Opportunistic Qualitative Planning in Stochastic Systems with Incomplete Preferences over Reachability Objectives
This work addresses the challenge of decision-making under uncertainty with qualitative preferences, which is incremental as it builds on existing MDP frameworks by incorporating novel preference semantics and improvement notions.
The paper tackles the problem of synthesizing plans that satisfy incomplete preferences over reachability objectives in stochastic systems modeled as Markov Decision Processes (MDPs), by introducing new semantics for preferences over infinite plays and solution concepts (SPI and SASI) that enforce improvements with positive probability or probability one, and demonstrates this approach in a robot motion planning problem.
Preferences play a key role in determining what goals/constraints to satisfy when not all constraints can be satisfied simultaneously. In this paper, we study how to synthesize preference satisfying plans in stochastic systems, modeled as an MDP, given a (possibly incomplete) combinative preference model over temporally extended goals. We start by introducing new semantics to interpret preferences over infinite plays of the stochastic system.
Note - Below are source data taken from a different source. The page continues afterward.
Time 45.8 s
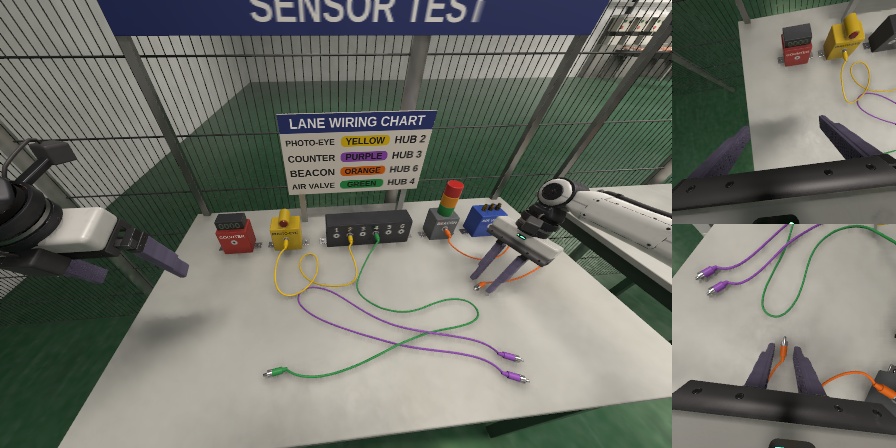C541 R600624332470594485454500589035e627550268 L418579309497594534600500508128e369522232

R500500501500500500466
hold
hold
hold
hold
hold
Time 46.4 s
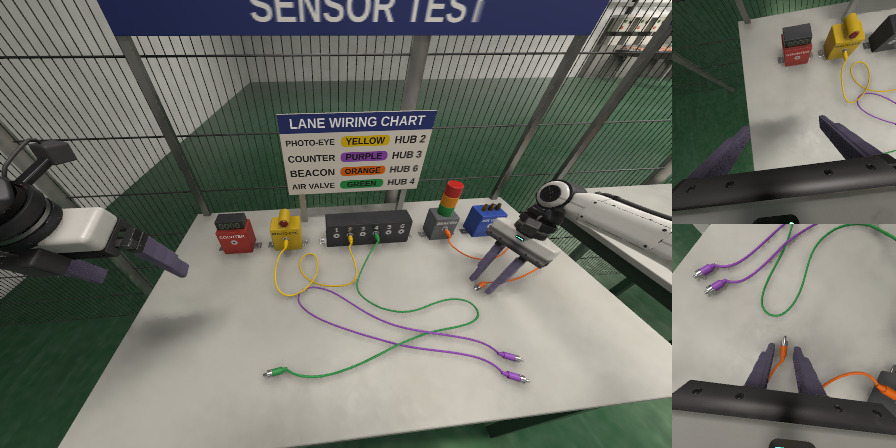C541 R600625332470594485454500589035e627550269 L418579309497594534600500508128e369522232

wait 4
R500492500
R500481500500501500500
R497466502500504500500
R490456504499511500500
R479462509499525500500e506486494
Then, we introduce a new notion of improvement to enable comparison between two prefixes of an infinite play. Based on this, we define two solution concepts called safe and positively improving (SPI) and safe and almost-surely improving (SASI) that enforce improvements with a positive probability and with probability one, respectively. We construct a model called an improvement MDP, in which the synthesis of SPI and SASI strategies that guarantee at least one improvement reduces to computing positive and almost-sure winning strategies in an MDP. We present an algorithm to synthesize the SPI and SASI strategies that induce multiple sequential improvements. We demonstrate the proposed approach using a robot motion planning problem.